Nobody can hear a scream in the vacuum of space, or so they say. Still, I found myself wondering: if someone was watching from the sidelines, would they have heard my cries? I knew the truth. No one was watching me. No, no one was there at all. The results remain inconclusive. However, I can promise you this: as I tumbled through the infinite nothingness, my screams collided deafeningly within my own helmet. I heard them.

For once I would have liked to have been witnessed in my despair, even if only to know I wasn’t alone. Alone for miles. Alone for light years.

“Breathe”, I tell myself.

“Why?” My thoughts ask.

“Because: you have limited air. Use your oxygen wisely.”

“Why does that matter? It’s suffocate now or suffocate later. Might as well get it over with.”

My heart, which had been racing, stops. My eyes sting and I am willing myself not to cry.

“Pull it together,” I tell myself. “How are you going to blow your nose in this helmet?”

“I’m gonna die,” my subconscious responds. It is not listening.

“We are not going to die. Take a deep breath and stop the spinning.”

And with the left side of my brain bullying the right, my eyes clear. Still on the verge of hyperventilating, I spread out my arms and legs and attempt to thrust myself against the direction of my spin.

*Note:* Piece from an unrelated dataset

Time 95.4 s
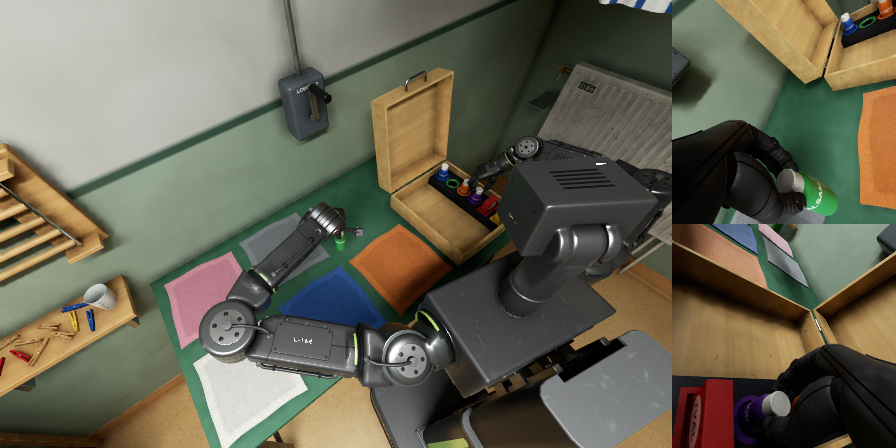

“Equal and opposite reaction. Slow things down. Steady. That’s it.”

And soon I am floating through space like I would through a pool on a summer’s day. Only instead of water, I am suspended in pure nothingness, and instead of the sun up above, I am surrounded by millions of suns all around. My eyes dart from one to the other and suddenly my fear is replaced with awe.

“We’ve all gotta go someday,” my left brain says.

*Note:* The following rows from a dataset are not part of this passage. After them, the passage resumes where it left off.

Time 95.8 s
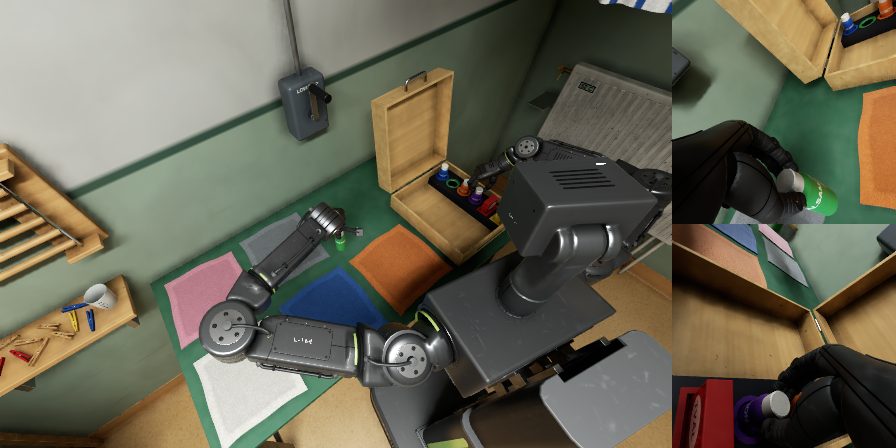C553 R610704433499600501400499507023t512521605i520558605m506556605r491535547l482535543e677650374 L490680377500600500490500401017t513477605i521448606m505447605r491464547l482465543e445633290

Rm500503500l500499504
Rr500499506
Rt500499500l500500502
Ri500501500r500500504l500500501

“If you’ve got to go,” my right brain chimes in, “then this sure beats getting laid 6 feet under and eaten by worms.”

I chuckle. It’s true.

“How did I get here?” I whisper. The words, barely breathed, ring out louder in my ears than my screams.

My mind races and, before my eyes, I am bombarded with flashes of the past few months. All I wanted was to escape. I didn’t mean any harm stowing away. Now I wonder if I wouldn’t have had better odds facing the impending apocalypse. Even if Earth no longer had breathable air, at least it had tissues.

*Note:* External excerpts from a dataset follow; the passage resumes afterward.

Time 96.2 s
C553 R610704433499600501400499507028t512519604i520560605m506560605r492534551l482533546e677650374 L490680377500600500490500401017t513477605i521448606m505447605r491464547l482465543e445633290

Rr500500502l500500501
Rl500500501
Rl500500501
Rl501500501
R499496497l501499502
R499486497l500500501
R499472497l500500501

Suddenly my mind skips along through the flashing pictures and I am on the observatory deck in the ship.

“Do you know why it’s a vacuum?” He asked me.

I shook my head.

“Do you know what a vacuum is? In the scientific sense.”

“Not at all.”

“You see- we are all drawn to something. Air is drawn to a source of gravity. When gravity becomes too weak, the air leaves the space because it is drawn away. Space is a vacuum because it is empty. It is so empty, that is, until it is not. Then it is very full.”

“Of stars?”

“Yes. Stars. Planets. Meteors and asteroids and moons. Black holes. There is always something in the distance. Something within nothing.”

I smile, remembering. Something within nothing. A beautiful paradox.

I am something within nothing.

I am a beautiful paradox.

“If you are floating, not suspended still but moving, what does that mean?” He asks.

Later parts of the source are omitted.